The Atlas Mountains consist of the Tel Atlas, High Atlas, Middle Atlas, Saharan Atlas ridges, inland plateaus (High Plateau, Moroccan Meseta) and plains.
The highest peak is Mount Toubkal (4167 m)

Cape Mountains, mountains in South Africa, in South Africa, between Port Elizabeth in the east and the mouth of the river. Olifants in the west. Length about 800 km. Consist of several parallel ridges. The average height is 1500 m, the highest is 2326 m. They are composed of sandstones and quartzites. From Port Elizabeth to Worcester, it stretches for 600 km from east to west and flanks from the north (the Svartberg ridge) and from the south (the Langeberg ridge, Autenikwaberge) a longitudinal valley, the Little Karoo (see Karoo). From Mount Worcester, turn NW-W. (ridge Olifantsrifir, Cedar Mountains). The climate in the west is of a Mediterranean type with winter precipitation (over 600 mm on the windward slopes); in the east, precipitation is more uniform (over 800 mm per year). Snow falls on the peaks in winter. The leeward slopes and inland valleys are semi-desert. On the windward slopes in the west there are mainly secondary thickets of evergreen shrubs (finbosh), in the east there are mixed coniferous-deciduous forests on brown and mountain-forest brown soils.

Covering the eastern and southern parts of the mainland, it exceeds 1000 m. The highest elevations are in the East African Plateau - the Huge Plain is raised.
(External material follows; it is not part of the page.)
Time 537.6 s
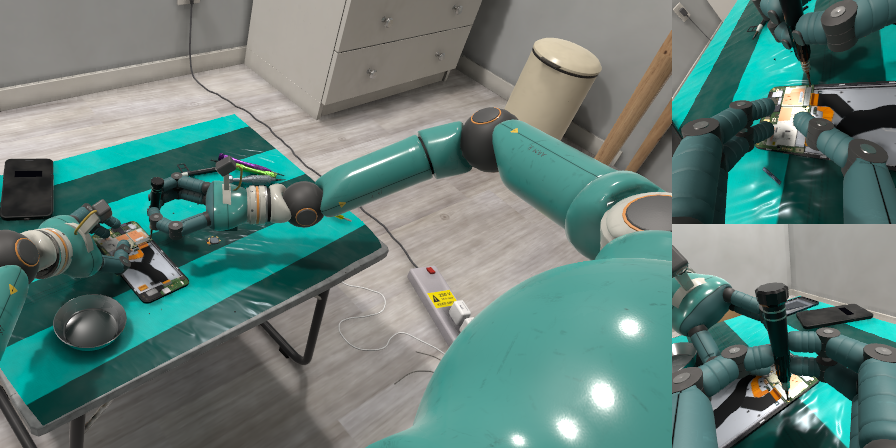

The extinct volcanoes Kenya (5,199 m) and Kilimanjaro (5,895 m) are located there. These volcanic mountains are confined to the East African Rift Valley. The Ethiopian Highlands are also a high-rise (2,000 - 3,000 m) large plain dotted with extinct volcanoes... It drops abruptly in the east and descends by stairs in the west.

The Kalahari depression is surrounded on all sides by plateaus and plateaus.

Several steps are clearly visible in the relief of the basin. The lowest part forms vast plain in the middle reaches of the Congo with heights of no more than 500 m. Basically, it is composed of a thick stratum of ancient lacustrine alluvium, and along the rivers there are strips of young alluvial deposits. The surface of the plain is almost completely flat, since in the past it was the bottom of a lake that ran off to the side Atlantic Ocean... Its remains are lakes Mai-Ndombe and Tumba. Under the lacustrine sediments of the Mesozoic age within the plain, there are strata of ancient glacial formations - the product of the activity of powerful glaciers that covered vast territories of continents southern hemisphere at the end of the Paleozoic era.